Dalam waktu dua hari, relawan bersama warga baru berhasil menyelesaikan pengurasan 15 sumur. Usai terendam luapan banjir Sungai Serang pada pertengahan Maret lalu, sebagian besar air sumur milik warga tidak layak dikonsumsi dan untuk keperluan rumah tangga. Air kotor masuk ke dalam sumur menjadi keruh dan mengeluarkan bau tidak sedap.

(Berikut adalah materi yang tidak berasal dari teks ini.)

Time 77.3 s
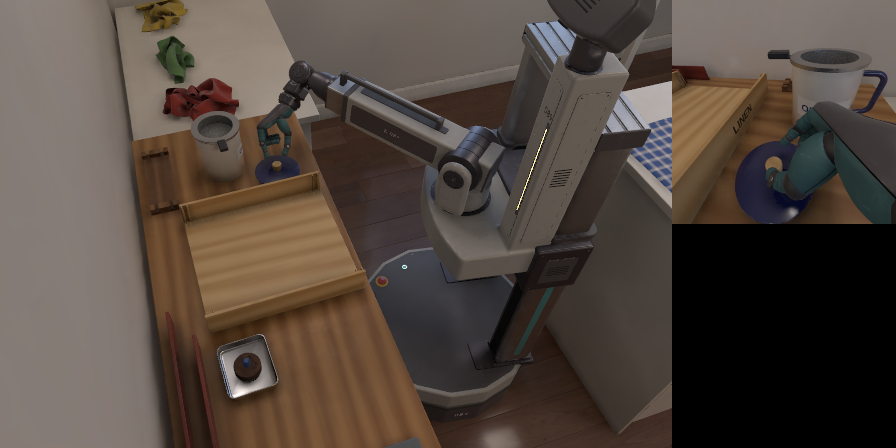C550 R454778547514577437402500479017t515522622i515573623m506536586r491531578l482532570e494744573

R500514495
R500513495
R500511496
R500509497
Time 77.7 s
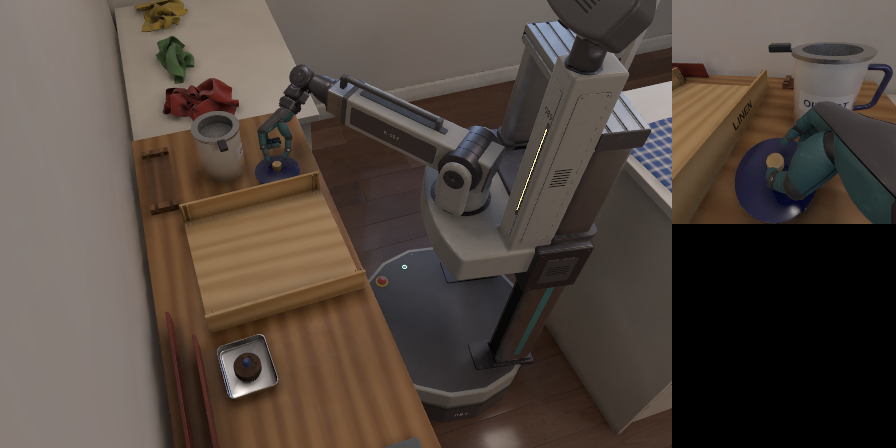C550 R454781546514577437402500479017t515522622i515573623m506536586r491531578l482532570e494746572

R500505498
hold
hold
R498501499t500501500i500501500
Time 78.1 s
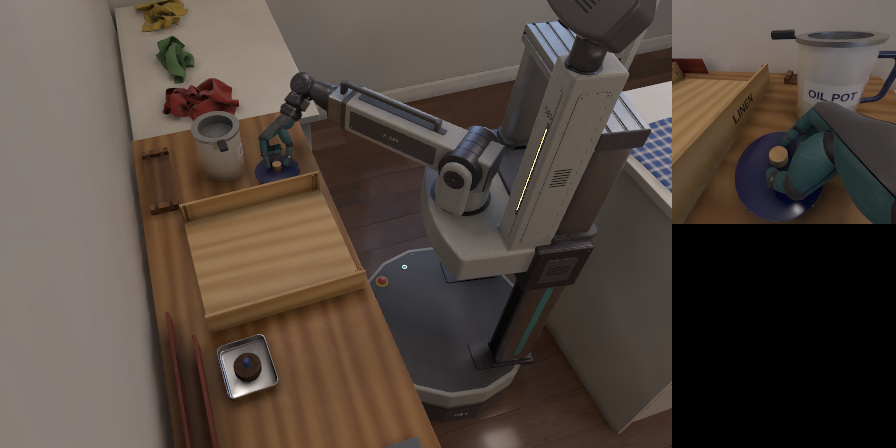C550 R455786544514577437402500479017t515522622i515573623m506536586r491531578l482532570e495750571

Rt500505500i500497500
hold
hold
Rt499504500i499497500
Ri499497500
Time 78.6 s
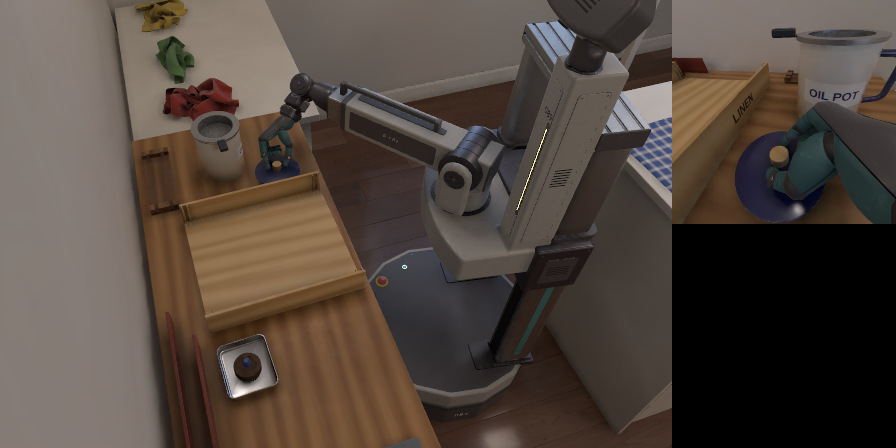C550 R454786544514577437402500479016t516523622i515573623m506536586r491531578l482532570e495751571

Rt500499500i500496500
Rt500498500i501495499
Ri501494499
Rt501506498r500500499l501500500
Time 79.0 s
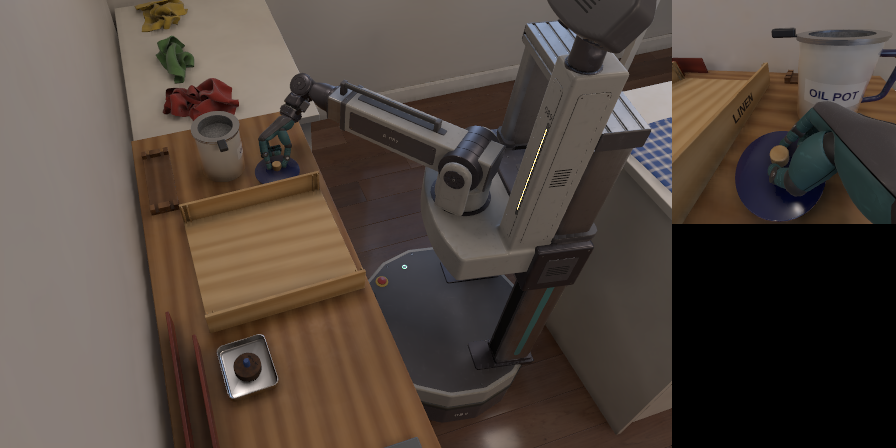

“Masih ada permintaan dari warga untuk menguras 35 sumur. Belajar dari pengurasan sebelumnya, pada pelaksanaan di lapangan nanti, pasti akan ada penambahan permintaan dari warga,” tutur Puji Hartaya.

Pengurasan sumur milik warga bekerja sama dengan relawan dari unsur MDMC DIY, JPM (Jaringan Progo Menoreh), JKM (Jarikan Komunikasi Menoreh), TRC BPBD Kulonprogo, Babinsa, Babikamtibmas dan Kokam Kulonprogo.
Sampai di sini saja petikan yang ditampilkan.